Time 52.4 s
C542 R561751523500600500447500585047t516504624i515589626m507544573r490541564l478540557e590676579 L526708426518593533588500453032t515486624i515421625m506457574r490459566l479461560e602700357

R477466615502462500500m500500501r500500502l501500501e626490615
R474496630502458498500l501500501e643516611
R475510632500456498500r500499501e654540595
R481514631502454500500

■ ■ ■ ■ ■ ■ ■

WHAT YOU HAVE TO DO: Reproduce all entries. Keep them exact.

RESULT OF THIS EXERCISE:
Time 52.4 s
C542 R561751523500600500447500585047t516504624i515589626m507544573r490541564l478540557e590676579 L526708426518593533588500453032t515486624i515421625m506457574r490459566l479461560e602700357

R477466615502462500500m500500501r500500502l501500501e626490615
R474496630502458498500l501500501e643516611
R475510632500456498500r500499501e654540595
R481514631502454500500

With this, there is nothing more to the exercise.